George Kinek

No. 47
- Position: End

Personal information
- Born: January 13, 1929 Palmerton, Pennsylvania, U.S.
- Died: January 21, 1995 (aged 66) Salisbury Township, Pennsylvania, U.S.
- Listed height: 6 ft 2 in (1.88 m)
- Listed weight: 190 lb (86 kg)

Career information
- High school: Allentown (PA) Central Catholic
- College: Tulane
- NFL draft: 1951: 4th round, 48th overall pick

Career history
- Chicago Cardinals (1954);

Career NFL statistics
- Interceptions: 2
- Stats at Pro Football Reference

= George Kinek =

American football player (1929–1995)

George Kinek (January 13, 1929 – January 21, 1995) was an American professional football end.

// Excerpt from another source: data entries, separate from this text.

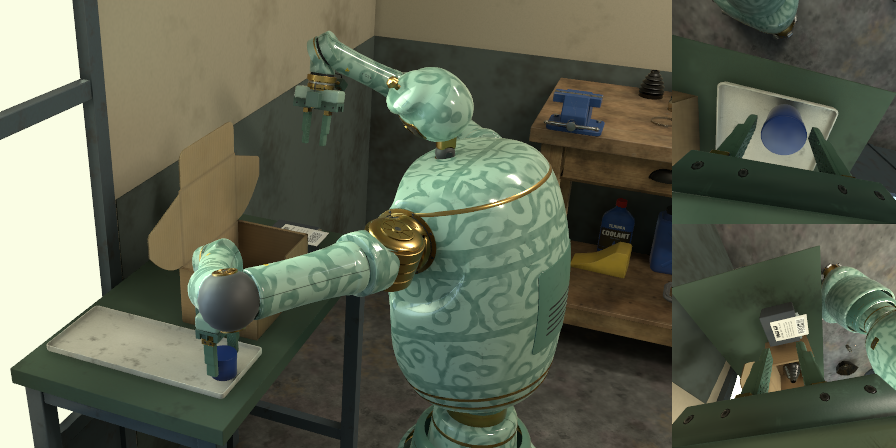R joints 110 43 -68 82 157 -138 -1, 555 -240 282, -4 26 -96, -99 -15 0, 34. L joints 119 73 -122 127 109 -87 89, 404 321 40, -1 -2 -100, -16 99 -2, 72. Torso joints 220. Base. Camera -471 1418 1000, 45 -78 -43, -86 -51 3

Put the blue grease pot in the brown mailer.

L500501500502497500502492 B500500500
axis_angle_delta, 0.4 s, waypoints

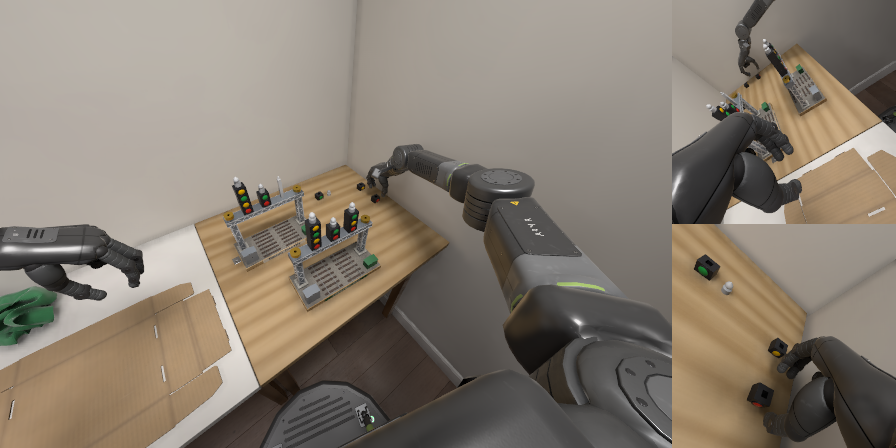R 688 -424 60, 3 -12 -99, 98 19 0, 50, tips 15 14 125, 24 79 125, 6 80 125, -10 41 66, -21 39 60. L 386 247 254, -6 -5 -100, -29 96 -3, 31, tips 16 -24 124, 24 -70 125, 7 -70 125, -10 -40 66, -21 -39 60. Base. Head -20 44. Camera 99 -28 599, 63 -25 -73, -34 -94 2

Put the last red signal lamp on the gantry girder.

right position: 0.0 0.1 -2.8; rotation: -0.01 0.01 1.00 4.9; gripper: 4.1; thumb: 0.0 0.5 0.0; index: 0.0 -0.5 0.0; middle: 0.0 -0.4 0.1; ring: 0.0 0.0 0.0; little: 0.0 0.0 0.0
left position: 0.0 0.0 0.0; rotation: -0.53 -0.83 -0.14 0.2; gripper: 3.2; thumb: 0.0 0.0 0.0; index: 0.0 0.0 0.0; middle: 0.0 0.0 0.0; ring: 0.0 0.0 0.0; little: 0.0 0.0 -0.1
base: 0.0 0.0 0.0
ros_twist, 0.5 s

==Early life and education==
Kinek was born in Palmerton, Pennsylvania, on January 13, 1929. He attended Allentown Central Catholic High School in Allentown, Pennsylvania and college at Tulane University in New Orleans.

==Career==
Kinek was drafted by the Los Angeles Rams in the 4th round (48th overall) of the 1951 NFL Draft. He played for the Chicago Cardinals in 1954.

==Death==
He died on January 21, 1995, in Salisbury Township, Pennsylvania, at age 67.